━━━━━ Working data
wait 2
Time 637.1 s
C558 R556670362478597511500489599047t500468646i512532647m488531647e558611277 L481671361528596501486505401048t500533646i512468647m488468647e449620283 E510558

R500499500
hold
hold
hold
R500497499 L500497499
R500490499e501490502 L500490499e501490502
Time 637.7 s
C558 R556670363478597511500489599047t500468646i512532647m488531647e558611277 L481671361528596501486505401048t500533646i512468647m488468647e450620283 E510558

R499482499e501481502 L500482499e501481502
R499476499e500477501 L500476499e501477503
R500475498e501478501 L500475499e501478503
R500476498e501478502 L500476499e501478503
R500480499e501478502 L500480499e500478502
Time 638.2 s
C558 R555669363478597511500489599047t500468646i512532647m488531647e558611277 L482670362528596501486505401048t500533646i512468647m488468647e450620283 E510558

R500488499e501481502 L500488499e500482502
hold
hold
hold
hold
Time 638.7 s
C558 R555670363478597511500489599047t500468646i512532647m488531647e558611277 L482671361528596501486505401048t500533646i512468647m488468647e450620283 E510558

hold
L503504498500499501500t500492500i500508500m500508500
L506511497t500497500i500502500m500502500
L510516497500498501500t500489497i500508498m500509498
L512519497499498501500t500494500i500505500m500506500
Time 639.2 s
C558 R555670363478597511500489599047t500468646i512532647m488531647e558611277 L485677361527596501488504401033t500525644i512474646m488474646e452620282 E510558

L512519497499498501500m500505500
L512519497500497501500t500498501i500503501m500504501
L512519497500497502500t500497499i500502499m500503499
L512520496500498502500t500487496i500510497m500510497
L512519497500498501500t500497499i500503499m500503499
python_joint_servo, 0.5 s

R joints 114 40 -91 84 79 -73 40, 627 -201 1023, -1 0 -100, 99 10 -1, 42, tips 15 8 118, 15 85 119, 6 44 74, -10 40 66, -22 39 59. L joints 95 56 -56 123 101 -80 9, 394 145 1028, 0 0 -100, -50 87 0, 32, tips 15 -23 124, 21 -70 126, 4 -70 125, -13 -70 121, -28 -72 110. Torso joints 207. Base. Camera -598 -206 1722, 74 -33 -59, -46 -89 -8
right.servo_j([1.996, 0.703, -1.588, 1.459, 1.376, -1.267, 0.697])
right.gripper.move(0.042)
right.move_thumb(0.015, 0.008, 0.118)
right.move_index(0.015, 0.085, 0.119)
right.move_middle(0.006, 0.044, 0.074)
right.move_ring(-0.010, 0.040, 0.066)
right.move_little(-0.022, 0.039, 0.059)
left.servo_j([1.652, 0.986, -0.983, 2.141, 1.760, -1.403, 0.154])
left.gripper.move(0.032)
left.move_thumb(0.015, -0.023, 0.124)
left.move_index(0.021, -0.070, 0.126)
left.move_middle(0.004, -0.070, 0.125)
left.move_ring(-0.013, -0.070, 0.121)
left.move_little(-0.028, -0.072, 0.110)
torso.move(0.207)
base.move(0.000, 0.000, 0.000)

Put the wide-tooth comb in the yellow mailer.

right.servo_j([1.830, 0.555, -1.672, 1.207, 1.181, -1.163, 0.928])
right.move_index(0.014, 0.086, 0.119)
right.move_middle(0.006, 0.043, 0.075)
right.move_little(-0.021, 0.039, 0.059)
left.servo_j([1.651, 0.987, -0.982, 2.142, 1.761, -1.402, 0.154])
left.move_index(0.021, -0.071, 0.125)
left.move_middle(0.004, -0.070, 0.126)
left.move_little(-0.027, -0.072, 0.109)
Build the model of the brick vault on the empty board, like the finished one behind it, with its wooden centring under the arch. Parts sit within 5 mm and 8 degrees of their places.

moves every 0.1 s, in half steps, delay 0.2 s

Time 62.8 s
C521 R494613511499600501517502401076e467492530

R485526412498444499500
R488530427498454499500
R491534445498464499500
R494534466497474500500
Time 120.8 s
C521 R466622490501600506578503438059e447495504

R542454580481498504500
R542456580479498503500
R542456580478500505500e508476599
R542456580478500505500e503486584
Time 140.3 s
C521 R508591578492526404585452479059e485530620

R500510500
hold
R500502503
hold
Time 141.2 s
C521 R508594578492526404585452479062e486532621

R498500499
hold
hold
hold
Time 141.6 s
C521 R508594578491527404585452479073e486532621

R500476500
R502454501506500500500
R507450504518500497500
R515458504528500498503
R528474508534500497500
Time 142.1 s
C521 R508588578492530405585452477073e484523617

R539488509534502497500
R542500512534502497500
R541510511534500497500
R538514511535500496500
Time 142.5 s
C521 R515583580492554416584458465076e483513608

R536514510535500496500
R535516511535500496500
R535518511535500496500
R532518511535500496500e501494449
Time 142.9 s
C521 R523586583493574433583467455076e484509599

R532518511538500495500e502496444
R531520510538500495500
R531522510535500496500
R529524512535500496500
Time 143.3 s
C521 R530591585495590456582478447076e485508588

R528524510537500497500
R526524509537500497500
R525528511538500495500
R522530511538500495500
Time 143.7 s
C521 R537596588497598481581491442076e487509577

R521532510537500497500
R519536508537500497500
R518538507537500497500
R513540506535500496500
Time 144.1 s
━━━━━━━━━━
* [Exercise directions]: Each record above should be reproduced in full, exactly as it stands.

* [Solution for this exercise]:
wait 2
Time 637.1 s
C558 R556670362478597511500489599047t500468646i512532647m488531647e558611277 L481671361528596501486505401048t500533646i512468647m488468647e449620283 E510558

R500499500
hold
hold
hold
R500497499 L500497499
R500490499e501490502 L500490499e501490502
Time 637.7 s
C558 R556670363478597511500489599047t500468646i512532647m488531647e558611277 L481671361528596501486505401048t500533646i512468647m488468647e450620283 E510558

R499482499e501481502 L500482499e501481502
R499476499e500477501 L500476499e501477503
R500475498e501478501 L500475499e501478503
R500476498e501478502 L500476499e501478503
R500480499e501478502 L500480499e500478502
Time 638.2 s
C558 R555669363478597511500489599047t500468646i512532647m488531647e558611277 L482670362528596501486505401048t500533646i512468647m488468647e450620283 E510558

R500488499e501481502 L500488499e500482502
hold
hold
hold
hold
Time 638.7 s
C558 R555670363478597511500489599047t500468646i512532647m488531647e558611277 L482671361528596501486505401048t500533646i512468647m488468647e450620283 E510558

hold
L503504498500499501500t500492500i500508500m500508500
L506511497t500497500i500502500m500502500
L510516497500498501500t500489497i500508498m500509498
L512519497499498501500t500494500i500505500m500506500
Time 639.2 s
C558 R555670363478597511500489599047t500468646i512532647m488531647e558611277 L485677361527596501488504401033t500525644i512474646m488474646e452620282 E510558

L512519497499498501500m500505500
L512519497500497501500t500498501i500503501m500504501
L512519497500497502500t500497499i500502499m500503499
L512520496500498502500t500487496i500510497m500510497
L512519497500498501500t500497499i500503499m500503499
python_joint_servo, 0.5 s

R joints 114 40 -91 84 79 -73 40, 627 -201 1023, -1 0 -100, 99 10 -1, 42, tips 15 8 118, 15 85 119, 6 44 74, -10 40 66, -22 39 59. L joints 95 56 -56 123 101 -80 9, 394 145 1028, 0 0 -100, -50 87 0, 32, tips 15 -23 124, 21 -70 126, 4 -70 125, -13 -70 121, -28 -72 110. Torso joints 207. Base. Camera -598 -206 1722, 74 -33 -59, -46 -89 -8
right.servo_j([1.996, 0.703, -1.588, 1.459, 1.376, -1.267, 0.697])
right.gripper.move(0.042)
right.move_thumb(0.015, 0.008, 0.118)
right.move_index(0.015, 0.085, 0.119)
right.move_middle(0.006, 0.044, 0.074)
right.move_ring(-0.010, 0.040, 0.066)
right.move_little(-0.022, 0.039, 0.059)
left.servo_j([1.652, 0.986, -0.983, 2.141, 1.760, -1.403, 0.154])
left.gripper.move(0.032)
left.move_thumb(0.015, -0.023, 0.124)
left.move_index(0.021, -0.070, 0.126)
left.move_middle(0.004, -0.070, 0.125)
left.move_ring(-0.013, -0.070, 0.121)
left.move_little(-0.028, -0.072, 0.110)
torso.move(0.207)
base.move(0.000, 0.000, 0.000)

Put the wide-tooth comb in the yellow mailer.

right.servo_j([1.830, 0.555, -1.672, 1.207, 1.181, -1.163, 0.928])
right.move_index(0.014, 0.086, 0.119)
right.move_middle(0.006, 0.043, 0.075)
right.move_little(-0.021, 0.039, 0.059)
left.servo_j([1.651, 0.987, -0.982, 2.142, 1.761, -1.402, 0.154])
left.move_index(0.021, -0.071, 0.125)
left.move_middle(0.004, -0.070, 0.126)
left.move_little(-0.027, -0.072, 0.109)
Build the model of the brick vault on the empty board, like the finished one behind it, with its wooden centring under the arch. Parts sit within 5 mm and 8 degrees of their places.

moves every 0.1 s, in half steps, delay 0.2 s

Time 62.8 s
C521 R494613511499600501517502401076e467492530

R485526412498444499500
R488530427498454499500
R491534445498464499500
R494534466497474500500
Time 120.8 s
C521 R466622490501600506578503438059e447495504

R542454580481498504500
R542456580479498503500
R542456580478500505500e508476599
R542456580478500505500e503486584
Time 140.3 s
C521 R508591578492526404585452479059e485530620

R500510500
hold
R500502503
hold
Time 141.2 s
C521 R508594578492526404585452479062e486532621

R498500499
hold
hold
hold
Time 141.6 s
C521 R508594578491527404585452479073e486532621

R500476500
R502454501506500500500
R507450504518500497500
R515458504528500498503
R528474508534500497500
Time 142.1 s
C521 R508588578492530405585452477073e484523617

R539488509534502497500
R542500512534502497500
R541510511534500497500
R538514511535500496500
Time 142.5 s
C521 R515583580492554416584458465076e483513608

R536514510535500496500
R535516511535500496500
R535518511535500496500
R532518511535500496500e501494449
Time 142.9 s
C521 R523586583493574433583467455076e484509599

R532518511538500495500e502496444
R531520510538500495500
R531522510535500496500
R529524512535500496500
Time 143.3 s
C521 R530591585495590456582478447076e485508588

R528524510537500497500
R526524509537500497500
R525528511538500495500
R522530511538500495500
Time 143.7 s
C521 R537596588497598481581491442076e487509577

R521532510537500497500
R519536508537500497500
R518538507537500497500
R513540506535500496500
Time 144.1 s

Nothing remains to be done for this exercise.